Mamme e papà non possono affidare serenamente i propri figli alla scuola sapendo che rischiano di esporli a un violento indottrinamento. Non possiamo e non dobbiamo permettere una deriva di questo tipo.

Sulle pagine di questo blog il tema delle bufale sulla teoria gender è stato trattato varie volte (Se la scuola smette di essere luogo di confrontoSulle polemiche sul DDL Cirinnà: famiglia naturale, morale e diritto e Ancora sulle bufale sul gender e la scuola), tuttavia - sarà forse l'atavica stanchezza - questa volta credo sia utile riportare quanto di recente pubblicato su La Ricerca nell'articolo Sgombrare il campo
 dagli equivoci, in cui il prof. Federico Batini intervista lo psicologo Vittorio Lingiardi dell'Associazione Italiana di Psicologia

D: Prof. Lingiardi, non le sembra che in questo momento storico si stia facendo una grossa confusione riguardo alla tematica cosiddetta del “gender”?

R: C’è confusione e purtroppo, a volte, malafede. A questo proposito vorrei richiamare un recente (ottobre 2015) documento dell’AIP [Associazione Italiana di Psicologia, N.d.R.]: «Da pochi giorni si sono riaperte le scuole e, con esse, le discussioni e le polemiche legate alla cosiddetta “ideologia del gender”, alle delibere o alle mozioni per ritirare testi contenuti presso le biblioteche scolastiche e le conseguenti polemiche da parte di associazioni di insegnanti, genitori, esperti del settore. Sul tema specifico della “teoria del gender”, l’AIP ribadisce quanto già scritto in un documento approvato in marzo.
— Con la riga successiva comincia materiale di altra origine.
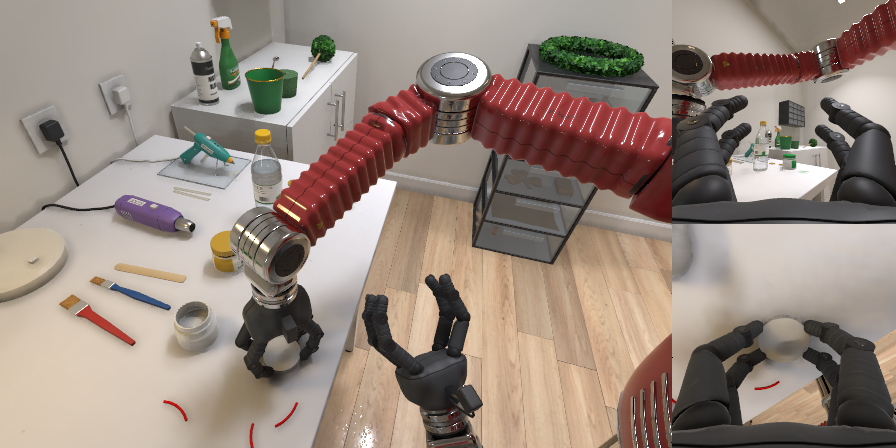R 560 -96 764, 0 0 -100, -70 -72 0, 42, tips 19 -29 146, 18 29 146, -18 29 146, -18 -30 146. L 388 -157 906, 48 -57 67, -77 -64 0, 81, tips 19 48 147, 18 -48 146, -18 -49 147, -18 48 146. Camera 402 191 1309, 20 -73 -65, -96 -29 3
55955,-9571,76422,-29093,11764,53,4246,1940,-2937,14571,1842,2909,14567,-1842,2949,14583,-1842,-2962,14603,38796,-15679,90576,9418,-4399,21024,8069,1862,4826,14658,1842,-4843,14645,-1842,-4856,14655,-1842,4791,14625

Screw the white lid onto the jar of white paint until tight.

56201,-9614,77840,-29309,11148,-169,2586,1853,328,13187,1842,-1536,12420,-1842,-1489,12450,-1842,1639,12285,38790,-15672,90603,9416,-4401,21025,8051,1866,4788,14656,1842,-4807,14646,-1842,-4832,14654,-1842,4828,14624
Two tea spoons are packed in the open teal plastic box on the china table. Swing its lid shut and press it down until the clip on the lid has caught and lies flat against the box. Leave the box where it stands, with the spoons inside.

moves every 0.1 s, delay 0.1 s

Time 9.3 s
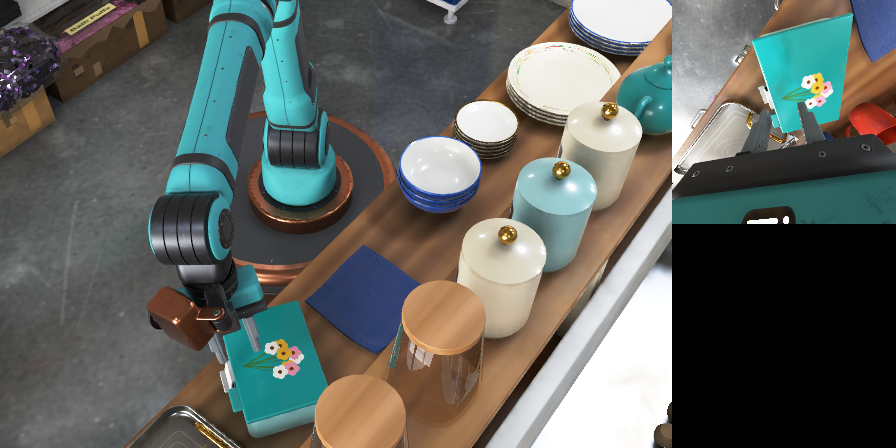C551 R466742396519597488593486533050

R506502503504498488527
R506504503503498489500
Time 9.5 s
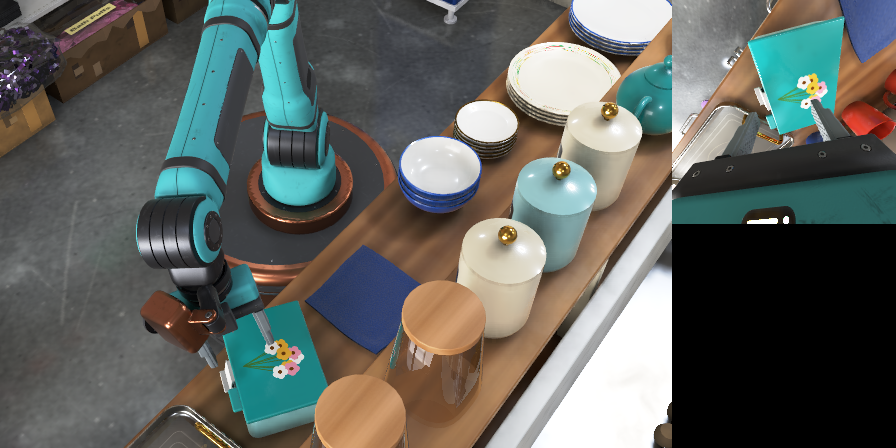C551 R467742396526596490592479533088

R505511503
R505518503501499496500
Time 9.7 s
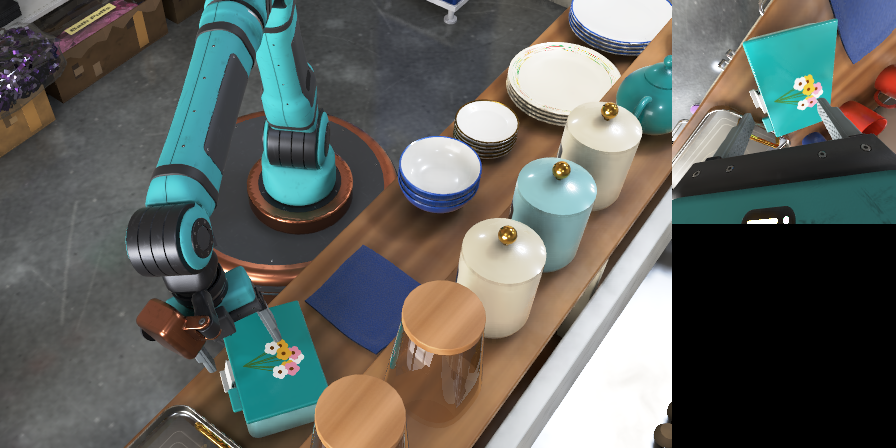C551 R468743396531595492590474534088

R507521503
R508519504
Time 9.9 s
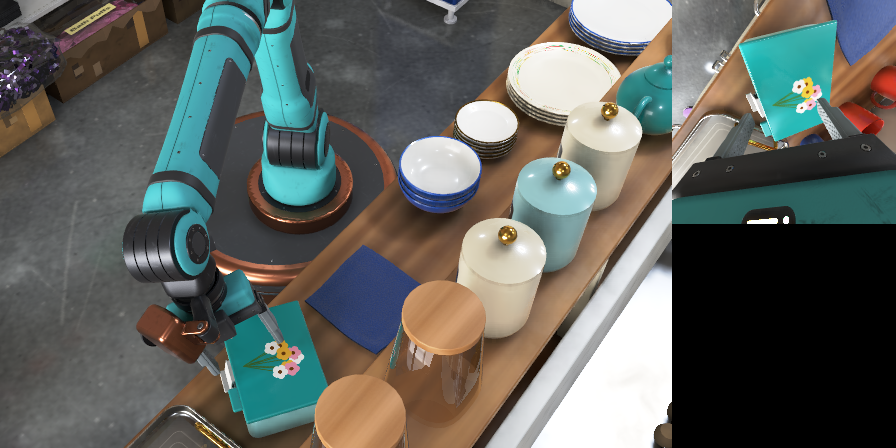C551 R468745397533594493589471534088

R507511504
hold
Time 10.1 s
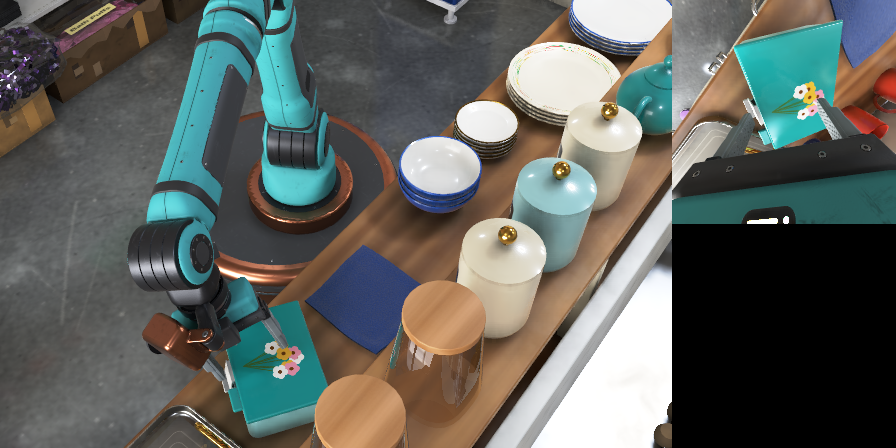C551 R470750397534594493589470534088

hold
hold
L’inserimento nei progetti didattico-formativi di contenuti riguardanti il genere e l’orientamento sessuale aiuta a fare chiarezza sulle dimensioni costitutive della sessualità e dell’affettività, favorendo una cultura delle differenze e del rispetto della persona umana in tutte le sue dimensioni, mettendo in atto strategie preventive adeguate ed efficaci per contrastare la formazione di pregiudizi e fenomeni come il bullismo omofobico, la discriminazione di genere, il cyberbullismo».


D: Eppure il timore di molti genitori tocca toni che rasentano la “fobia di massa”. Come possiamo tranquillizzarli? Anzitutto, possiamo sgombrare il campo da alcuni equivoci terminologici?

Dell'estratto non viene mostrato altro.